To facilitate this process, Proof Market EVM endpoint, a recently released gateway interface, enables provable computations composability for all EVM applications. This allows proofs for Lido's zkOracle computations to be ordered directly from the EVM via Proof Market on Ethereum meaning there is no direct hardware cost to the Lido protocol side.
The zkProofs generated by the decentralised network of proof generators on Proof Market will be submitted directly to the Lido Ethereum application for final verification.
Video Demo + Extra Reading
The demo below showcases end-to-end operation of zkLLVM-based oracle+contract computing total value locked (TVL) and active and exited validators in a controlled environment.
- Video: ZKLLVM Oracle Demo
- Description: ZKLLVM Oracle Demo transcript
Implementation and a source code
=nil;’s solution is fully functional, delivered under open source MIT licence and can be deployed or tried out from following repositories:
Solution 2 - DendrETH
The DendrETH project from Metacraft Labs promised two distinct technical avenues.
The first leverages a fixed set of withdrawal credentials within a liquid staking protocol. This approach requires no adjustments to the smart contracts overseeing deposits, and permits DendrETH's zero-knowledge circuits to identify validators linked to specified withdrawal credentials seamlessly.
The second approach involves a Merkle Accumulator for a Validator Set. This caters to liquid staking protocols with multiple operator dynamics. Here, smart contracts governing deposits are modified to monitor operator-specific validator sets. This is achieved through a binary SHA256 Merkle tree (in order to facilitate efficient proofs for specific operators).
The ultimate goal remains a practical iterative computation, striving to merge updates with as little latency as possible.
Importantly, there is a chance gas costs could remain constant under this approach (i.e. not affected by Ethereum validator set size), although the jury is still out on whether this is practically possible.
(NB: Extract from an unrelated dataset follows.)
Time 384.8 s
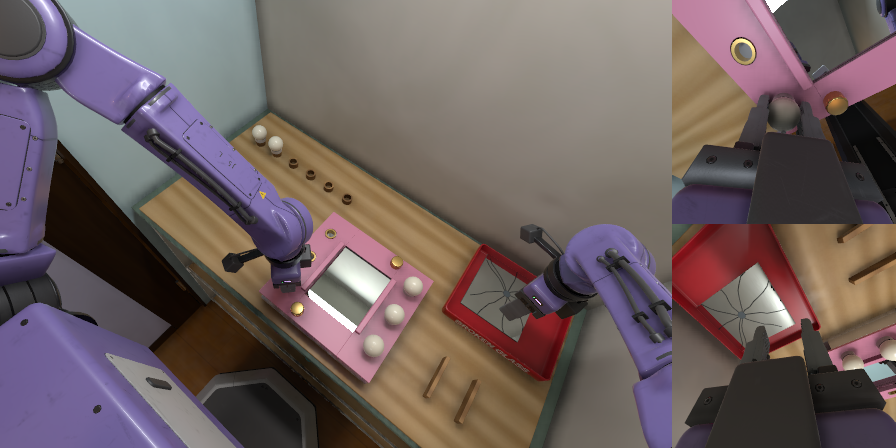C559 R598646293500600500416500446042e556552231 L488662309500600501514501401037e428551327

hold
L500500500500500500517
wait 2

Verification is, though, yet to be designed and implemented.
All components of the system will be fully open source (GPLv3). MetaCraft Labs will strive to provide comprehensive guides for operating instances of our proof generators and relay nodes, as well as easy-to-use packages for most operating systems (i.e. docker images).
Next Steps
By supporting fundamental initiatives focused on decentralization and trust reduction within the oracle accounting process, LEGO showcases a mutual commitment to addressing the challenges posed by centralized oracle accounting.
These grants underscore a collaborative effort to alleviate the trust burden associated with this process, presenting a promising avenue toward resolving these concerns and the greater decentralization and security of the Lido Protocol.
It should be noted that ZK technology is still in its infancy and requires additional experimentation, testing and auditing before feasibly moving to a fully operational ‘stand-alone’ status.
If the utilisation of zk-proof technology proves efficient, secure and beneficial for the operation of Lido Protocol oracle accounting, there is potential to gradually roll out broader functionality throughout the oracle set moving forward.
Improvements to the Lido protocol continue to push the boundaries of trust-minimization, ensuring the utmost security and reliability for its users, shaping a future where trustless data access and verification is the norm, not the exception.